Although using list.insert() in a for loop seems to be more memory efficient, in order to do it in one-line, you can also append the given value at the end of every equally divided chunks split on every nth index of the list.

>>> from itertools import chain

>>> n = 2
>>> ele = 'x'
>>> lst = [0, 1, 2, 3, 4, 5, 6, 7, 8, 9, 10]

>>> list(chain(*[lst[i:i+n] + [ele] if len(lst[i:i+n]) == n else lst[i:i+n] for i in xrange(0, len(lst), n)]))
[0, 1, 'x', 2, 3, 'x', 4, 5, 'x', 6, 7, 'x', 8, 9, 'x', 10]

Answer 10

Try this

i = n
while i < len(letters):
    letters.insert(i, 'x')
    i += (n+1)

where n is after how many elements you want to insert 'x'.

This works by initializing a variable i and setting it equal to n. You then set up a while loop that runs while i is less then the length of letters. You then insert 'x' at the index i in letters. Then you must add the value of n+1 to i.
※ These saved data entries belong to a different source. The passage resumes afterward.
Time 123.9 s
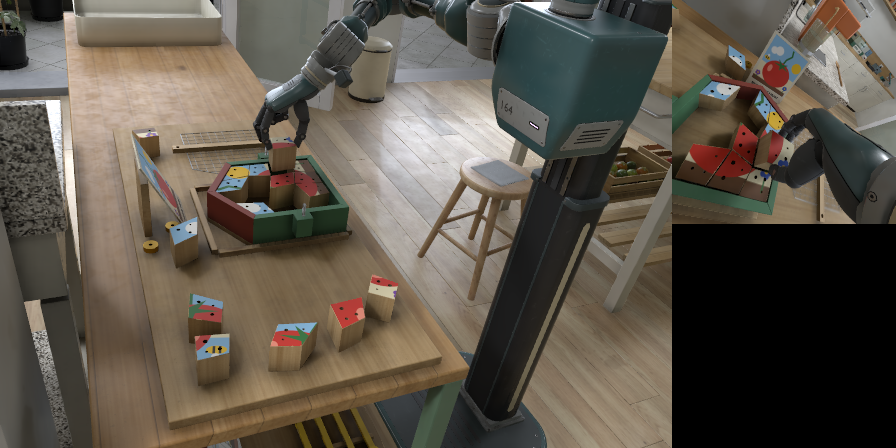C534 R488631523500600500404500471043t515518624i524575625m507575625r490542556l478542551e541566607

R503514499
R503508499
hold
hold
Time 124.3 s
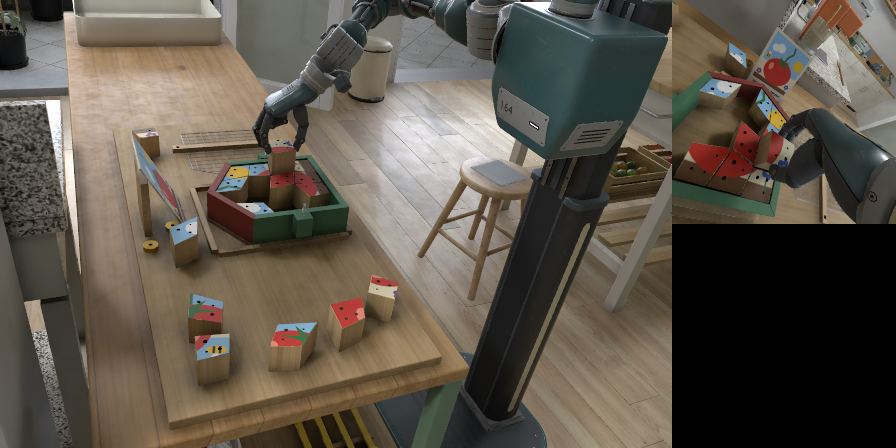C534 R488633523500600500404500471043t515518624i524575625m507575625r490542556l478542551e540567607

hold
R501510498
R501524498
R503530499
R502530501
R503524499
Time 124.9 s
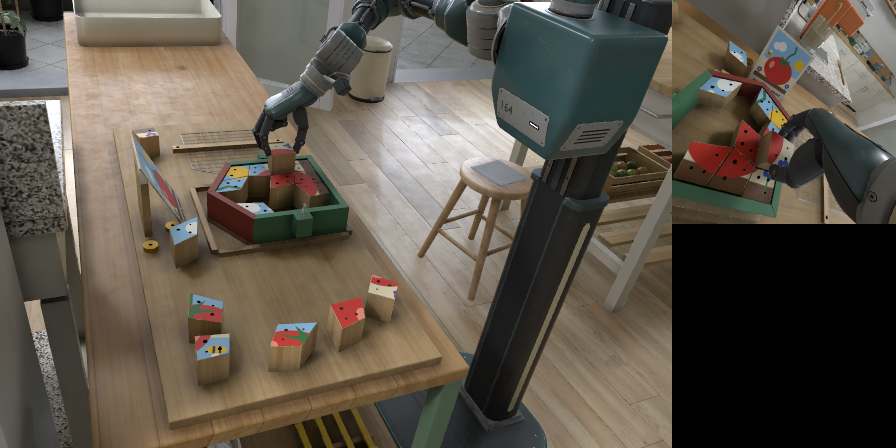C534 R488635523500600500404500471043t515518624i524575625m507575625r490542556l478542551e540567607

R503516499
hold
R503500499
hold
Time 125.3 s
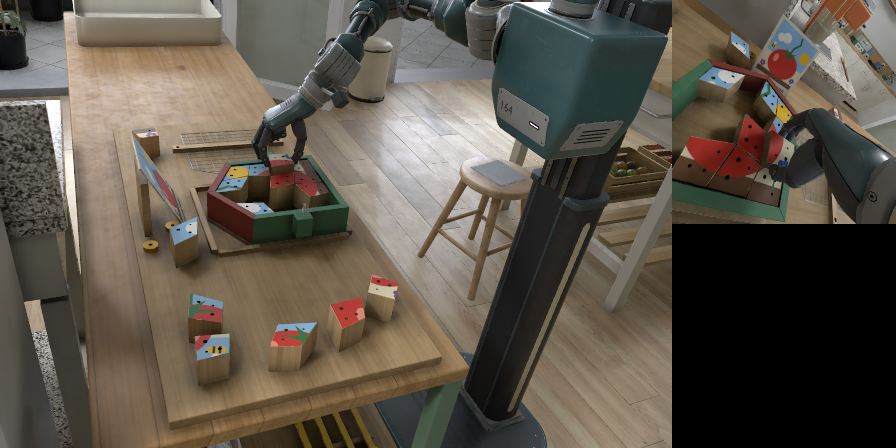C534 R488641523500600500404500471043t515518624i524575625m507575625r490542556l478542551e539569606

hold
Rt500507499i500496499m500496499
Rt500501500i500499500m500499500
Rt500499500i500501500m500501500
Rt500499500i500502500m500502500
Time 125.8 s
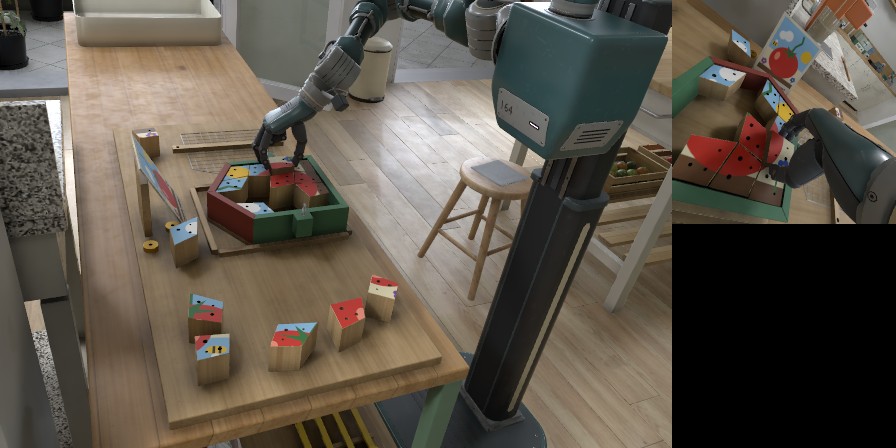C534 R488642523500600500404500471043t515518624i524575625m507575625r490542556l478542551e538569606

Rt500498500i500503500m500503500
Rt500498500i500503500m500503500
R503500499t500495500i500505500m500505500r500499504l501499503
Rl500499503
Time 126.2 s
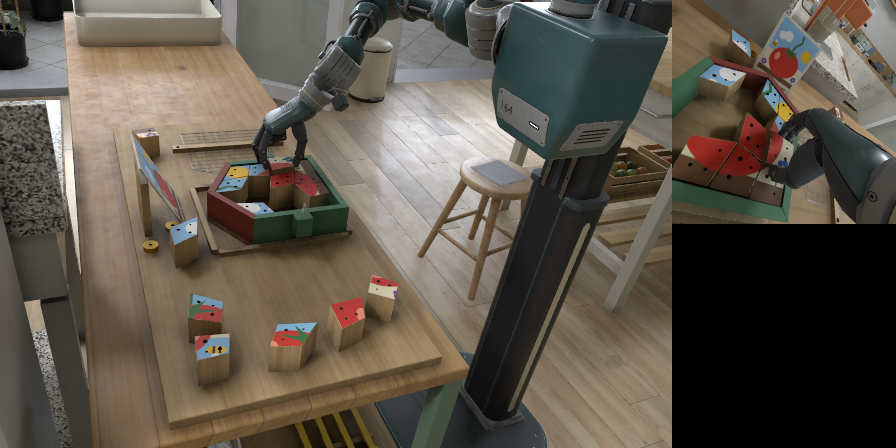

The reason you must do n+1 instead of just n is because when you insert an element to letters, it expands the length of the list by one.

Trying this with your example where n is 3 and you want to insert 'x', it would look like this

letters = ['a','b','c','d','e','f','g','h','i','j']
i = 3
while i < len(letters):
    letters.insert(i, 'x')
    i += 4

print letters

which would print out

['a', 'b', 'c', 'x', 'd', 'e', 'f', 'x', 'g', 'h', 'i', 'x', 'j']

which is your expected result.

Answer 11

A pretty straightforward method:

>>> letters = ['a','b','c','d','e','f','g','h','i','j']
>>> new_list = []
>>> n = 3
>>> for start_index in range(0, len(letters), n):
...     new_list.extend(letters[start_index:start_index+n])
...     new_list.append('x')
... 
>>> new_list.pop()
'x'
>>> new_list
['a', 'b', 'c', 'x', 'd', 'e', 'f', 'x', 'g', 'h', 'i', 'x', 'j']

You can also use the grouper recipe from the itertools documentation for the chunking.